Repeatability and Accuracy of Exoplanet Eclipse Depths Measured with Post-Cryogenic Spitzer

TL;DR

This study evaluates the repeatability and accuracy of exoplanet eclipse depth measurements with Spitzer IRAC, demonstrating that current methods can achieve near photon-limited precision and reliably assess measurement errors.

Contribution

The paper compares seven noise removal techniques, showing that three methods achieve results within three times the photon noise limit and that most methods accurately estimate their errors.

Findings

Eclipse depth estimates are repeatable within 156 ppm across epochs.

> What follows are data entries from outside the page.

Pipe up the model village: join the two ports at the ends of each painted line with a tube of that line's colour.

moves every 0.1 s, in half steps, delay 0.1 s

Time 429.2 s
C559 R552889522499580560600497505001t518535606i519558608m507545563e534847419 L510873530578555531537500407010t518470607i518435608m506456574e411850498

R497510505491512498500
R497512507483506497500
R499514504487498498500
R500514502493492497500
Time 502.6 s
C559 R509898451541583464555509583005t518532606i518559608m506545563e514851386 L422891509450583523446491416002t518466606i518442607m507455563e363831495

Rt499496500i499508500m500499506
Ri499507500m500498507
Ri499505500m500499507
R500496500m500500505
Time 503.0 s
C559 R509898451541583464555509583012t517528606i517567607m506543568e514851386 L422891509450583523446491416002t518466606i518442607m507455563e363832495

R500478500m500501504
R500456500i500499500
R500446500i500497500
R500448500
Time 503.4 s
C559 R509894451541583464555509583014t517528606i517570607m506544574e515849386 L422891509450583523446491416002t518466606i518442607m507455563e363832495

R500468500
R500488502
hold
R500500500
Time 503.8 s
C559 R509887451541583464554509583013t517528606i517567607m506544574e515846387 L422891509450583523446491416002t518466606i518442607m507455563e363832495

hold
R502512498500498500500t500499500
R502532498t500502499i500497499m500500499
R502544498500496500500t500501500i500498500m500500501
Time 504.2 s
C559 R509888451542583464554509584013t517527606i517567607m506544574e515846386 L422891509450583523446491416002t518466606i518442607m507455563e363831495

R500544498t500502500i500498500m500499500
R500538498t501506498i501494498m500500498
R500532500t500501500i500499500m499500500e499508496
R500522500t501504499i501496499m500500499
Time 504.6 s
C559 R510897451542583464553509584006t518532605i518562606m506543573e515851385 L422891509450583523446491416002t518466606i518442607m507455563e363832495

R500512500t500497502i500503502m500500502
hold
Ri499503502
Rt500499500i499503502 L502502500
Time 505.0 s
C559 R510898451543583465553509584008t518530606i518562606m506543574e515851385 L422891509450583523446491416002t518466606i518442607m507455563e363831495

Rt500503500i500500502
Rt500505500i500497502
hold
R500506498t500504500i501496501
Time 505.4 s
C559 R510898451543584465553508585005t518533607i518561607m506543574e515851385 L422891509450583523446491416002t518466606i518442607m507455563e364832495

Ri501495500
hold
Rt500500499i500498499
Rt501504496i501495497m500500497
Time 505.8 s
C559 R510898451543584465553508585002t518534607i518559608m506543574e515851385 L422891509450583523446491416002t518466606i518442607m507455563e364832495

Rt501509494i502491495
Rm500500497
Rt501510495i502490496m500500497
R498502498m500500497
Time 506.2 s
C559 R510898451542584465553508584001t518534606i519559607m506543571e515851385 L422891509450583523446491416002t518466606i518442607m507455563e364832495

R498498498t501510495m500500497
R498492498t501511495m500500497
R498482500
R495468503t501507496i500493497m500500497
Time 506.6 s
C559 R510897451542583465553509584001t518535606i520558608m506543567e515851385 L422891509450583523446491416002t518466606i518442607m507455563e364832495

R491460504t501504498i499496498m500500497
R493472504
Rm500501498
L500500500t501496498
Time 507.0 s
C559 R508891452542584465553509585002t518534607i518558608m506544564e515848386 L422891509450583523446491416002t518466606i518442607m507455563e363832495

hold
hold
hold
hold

Most techniques' error estimates match the scatter in measurements.

Three methods achieve results within three times the photon limit of the true eclipse depth.

Abstract

We examine the repeatability, reliability, and accuracy of differential exoplanet eclipse depth measurements made using the InfraRed Array Camera (IRAC) on the Spitzer Space Telescope during the post-cryogenic mission. We have re-analyzed an existing 4.5 {\mu}m data set, consisting of 10 observations of the XO-3b system during secondary eclipse, using seven different techniques for removing correlated noise. We find that, on average, for a given technique, the eclipse depth estimate is repeatable from epoch to epoch to within 156 parts per million (ppm). Most techniques derive eclipse depths that do not vary by more than a factor 3 of the photon noise limit. All methods but one accurately assess their own errors: for these methods, the individual measurement uncertainties are comparable to the scatter in eclipse depths over the 10 epoch sample. To assess the accuracy of the techniques as well as to clarify the difference between instrumental and other sources of measurement error, we have also analyzed a simulated data set of 10 visits to XO-3b, for which the eclipse depth is known. We find that three of the methods (BLISS mapping, Pixel Level Decorrelation, and Independent Component Analysis) obtain results that are within three times the photon limit of the true eclipse depth. When averaged over the 10 epoch ensemble, 5 out of 7 techniques come within 60 ppm of the true value. Spitzer exoplanet data, if obtained following current best practices and reduced using methods such as those described here, can measure repeatable and accurate single eclipse depths, with close to photon-limited results.